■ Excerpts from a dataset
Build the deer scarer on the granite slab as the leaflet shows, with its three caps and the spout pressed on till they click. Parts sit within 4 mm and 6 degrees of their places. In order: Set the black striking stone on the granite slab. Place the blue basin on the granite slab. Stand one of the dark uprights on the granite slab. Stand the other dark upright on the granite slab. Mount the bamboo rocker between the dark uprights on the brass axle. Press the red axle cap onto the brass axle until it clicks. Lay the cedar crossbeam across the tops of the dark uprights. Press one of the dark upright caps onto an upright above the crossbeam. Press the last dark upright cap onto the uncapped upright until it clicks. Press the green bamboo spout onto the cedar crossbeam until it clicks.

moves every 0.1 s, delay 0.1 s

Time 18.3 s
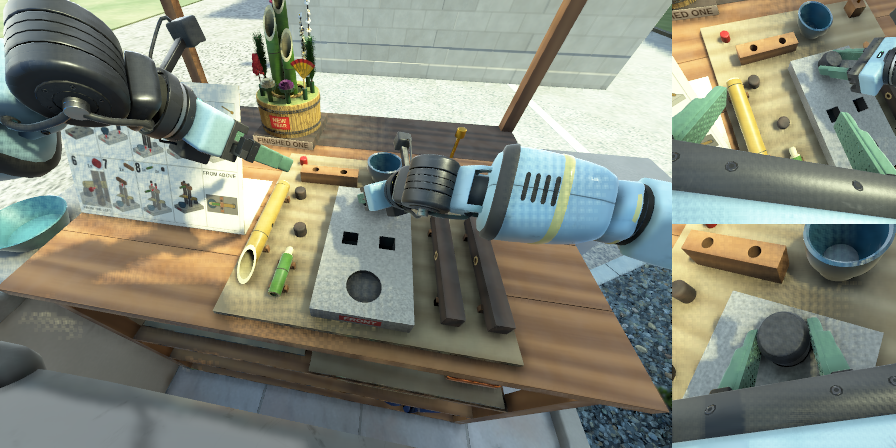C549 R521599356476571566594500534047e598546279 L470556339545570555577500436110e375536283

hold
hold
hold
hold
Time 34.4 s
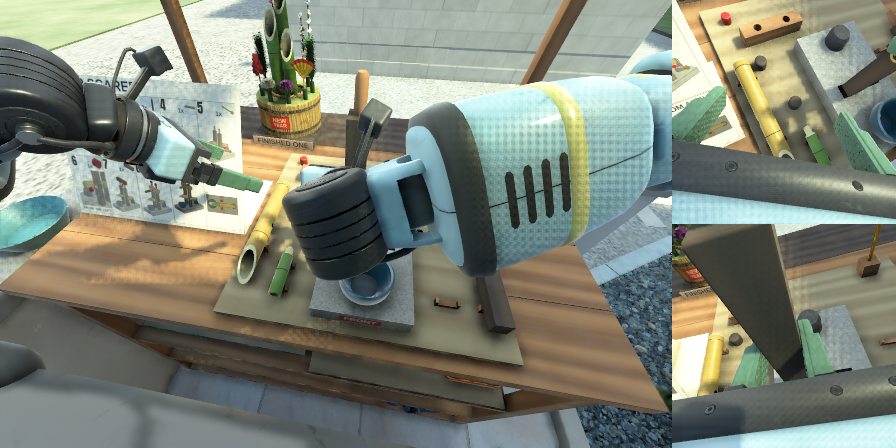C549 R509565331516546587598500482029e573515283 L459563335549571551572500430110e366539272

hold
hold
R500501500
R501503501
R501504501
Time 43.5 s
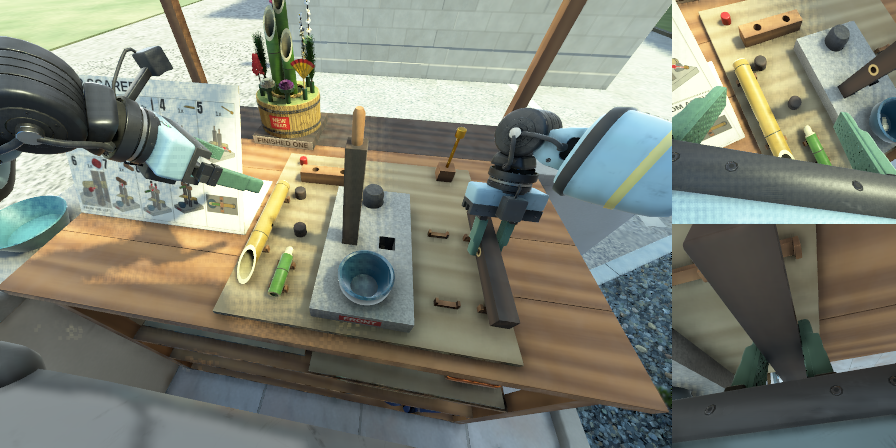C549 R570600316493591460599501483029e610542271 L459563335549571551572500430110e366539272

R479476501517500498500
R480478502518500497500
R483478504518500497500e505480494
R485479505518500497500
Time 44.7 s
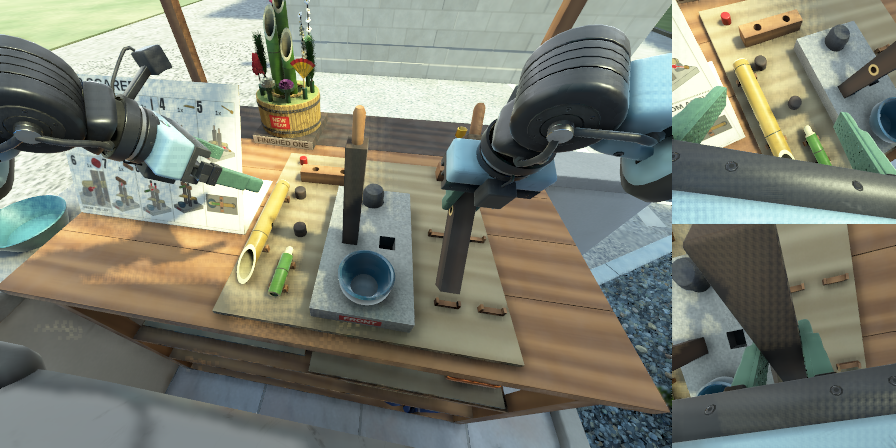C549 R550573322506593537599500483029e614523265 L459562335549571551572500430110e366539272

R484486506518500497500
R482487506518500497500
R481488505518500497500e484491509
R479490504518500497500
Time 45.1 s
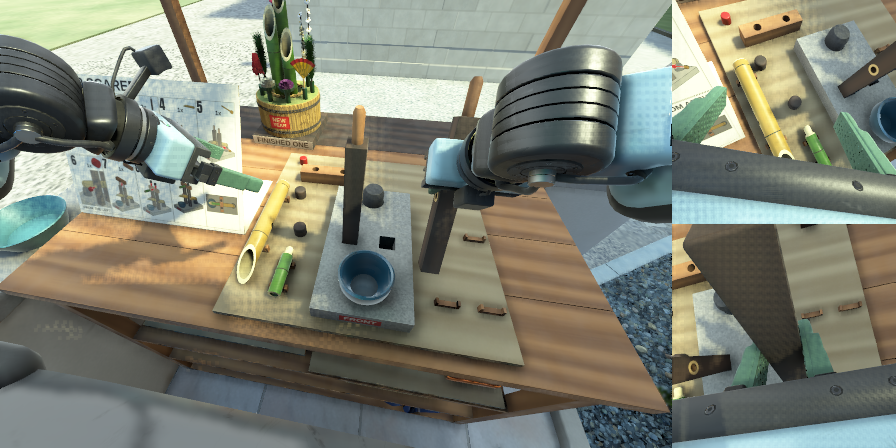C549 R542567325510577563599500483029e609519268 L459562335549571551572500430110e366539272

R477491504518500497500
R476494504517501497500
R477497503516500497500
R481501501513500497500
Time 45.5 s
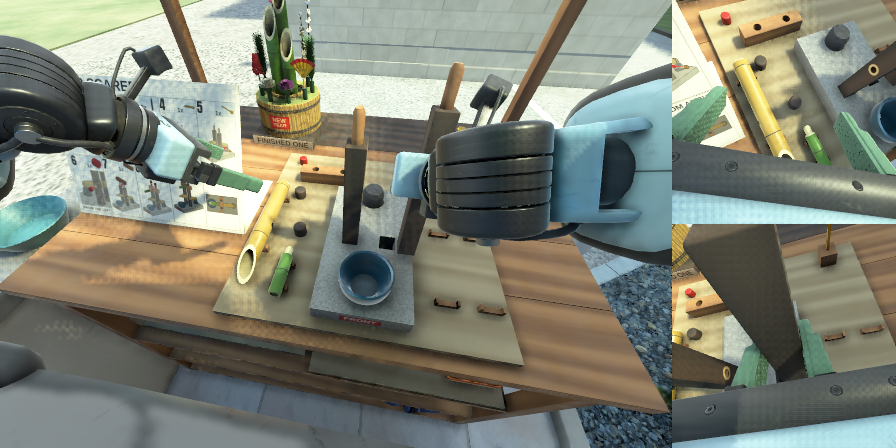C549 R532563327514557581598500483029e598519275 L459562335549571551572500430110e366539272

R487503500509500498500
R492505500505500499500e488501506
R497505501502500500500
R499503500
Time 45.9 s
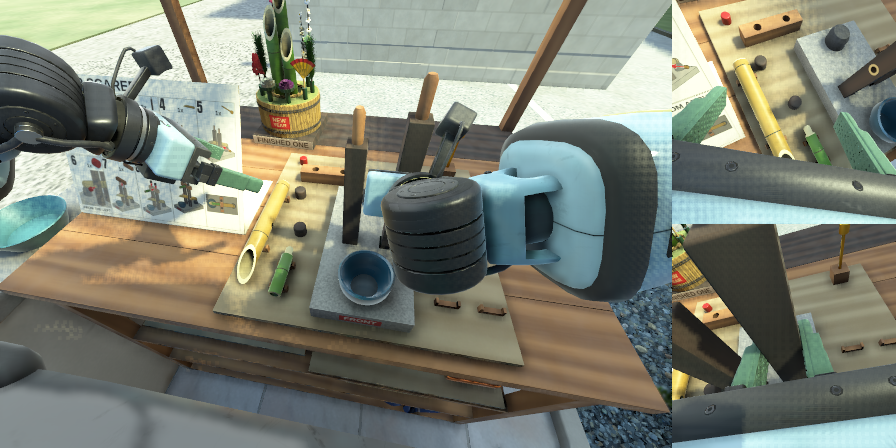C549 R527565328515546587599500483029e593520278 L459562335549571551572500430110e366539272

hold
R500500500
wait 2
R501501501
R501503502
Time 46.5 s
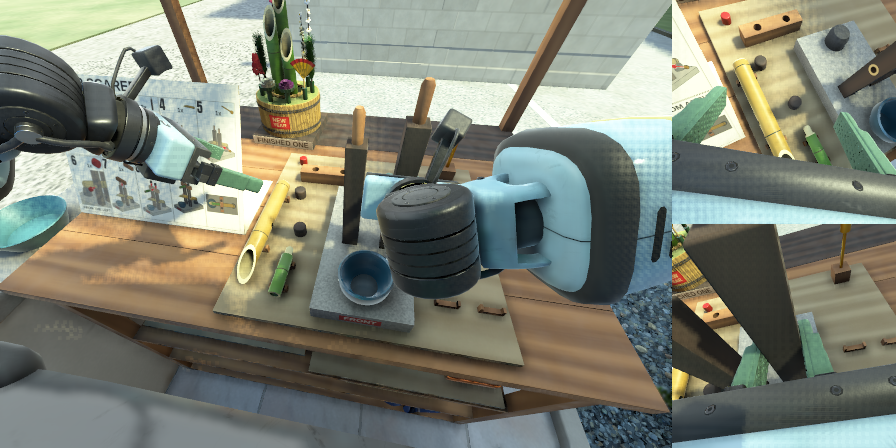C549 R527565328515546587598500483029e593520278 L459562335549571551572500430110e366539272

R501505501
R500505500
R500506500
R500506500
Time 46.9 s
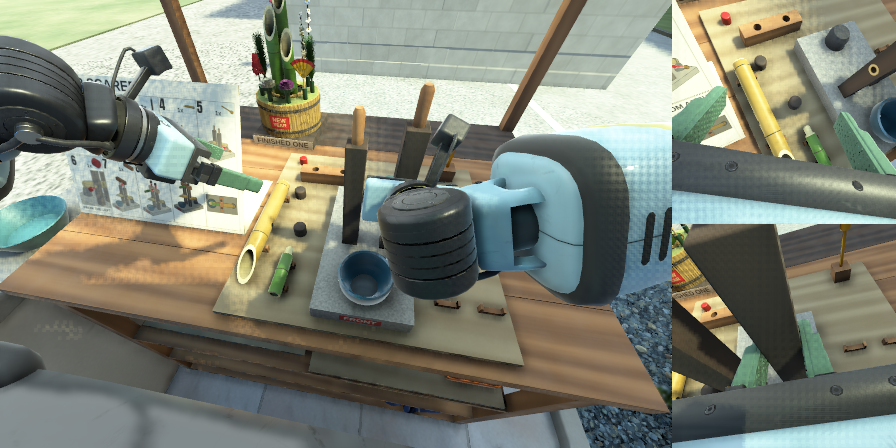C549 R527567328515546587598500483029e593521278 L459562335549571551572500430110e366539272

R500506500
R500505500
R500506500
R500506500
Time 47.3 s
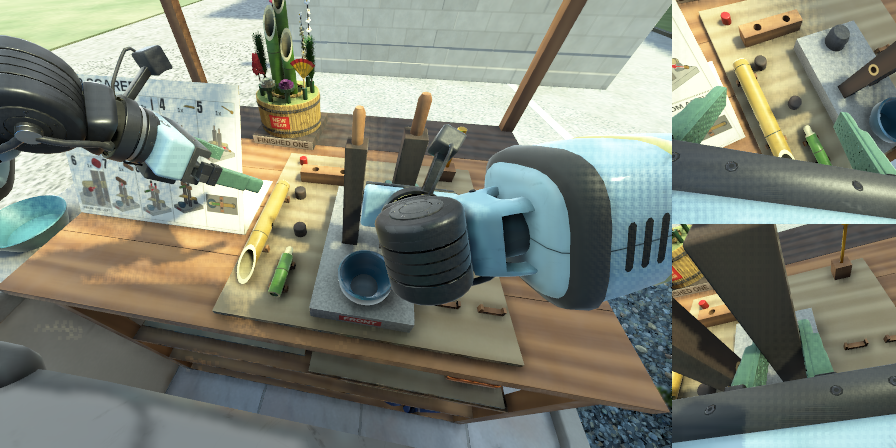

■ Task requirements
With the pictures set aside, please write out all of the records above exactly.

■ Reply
Build the deer scarer on the granite slab as the leaflet shows, with its three caps and the spout pressed on till they click. Parts sit within 4 mm and 6 degrees of their places. In order: Set the black striking stone on the granite slab. Place the blue basin on the granite slab. Stand one of the dark uprights on the granite slab. Stand the other dark upright on the granite slab. Mount the bamboo rocker between the dark uprights on the brass axle. Press the red axle cap onto the brass axle until it clicks. Lay the cedar crossbeam across the tops of the dark uprights. Press one of the dark upright caps onto an upright above the crossbeam. Press the last dark upright cap onto the uncapped upright until it clicks. Press the green bamboo spout onto the cedar crossbeam until it clicks.

moves every 0.1 s, delay 0.1 s

Time 18.3 s
C549 R521599356476571566594500534047e598546279 L470556339545570555577500436110e375536283

hold
hold
hold
hold
Time 34.4 s
C549 R509565331516546587598500482029e573515283 L459563335549571551572500430110e366539272

hold
hold
R500501500
R501503501
R501504501
Time 43.5 s
C549 R570600316493591460599501483029e610542271 L459563335549571551572500430110e366539272

R479476501517500498500
R480478502518500497500
R483478504518500497500e505480494
R485479505518500497500
Time 44.7 s
C549 R550573322506593537599500483029e614523265 L459562335549571551572500430110e366539272

R484486506518500497500
R482487506518500497500
R481488505518500497500e484491509
R479490504518500497500
Time 45.1 s
C549 R542567325510577563599500483029e609519268 L459562335549571551572500430110e366539272

R477491504518500497500
R476494504517501497500
R477497503516500497500
R481501501513500497500
Time 45.5 s
C549 R532563327514557581598500483029e598519275 L459562335549571551572500430110e366539272

R487503500509500498500
R492505500505500499500e488501506
R497505501502500500500
R499503500
Time 45.9 s
C549 R527565328515546587599500483029e593520278 L459562335549571551572500430110e366539272

hold
R500500500
wait 2
R501501501
R501503502
Time 46.5 s
C549 R527565328515546587598500483029e593520278 L459562335549571551572500430110e366539272

R501505501
R500505500
R500506500
R500506500
Time 46.9 s
C549 R527567328515546587598500483029e593521278 L459562335549571551572500430110e366539272

R500506500
R500505500
R500506500
R500506500
Time 47.3 s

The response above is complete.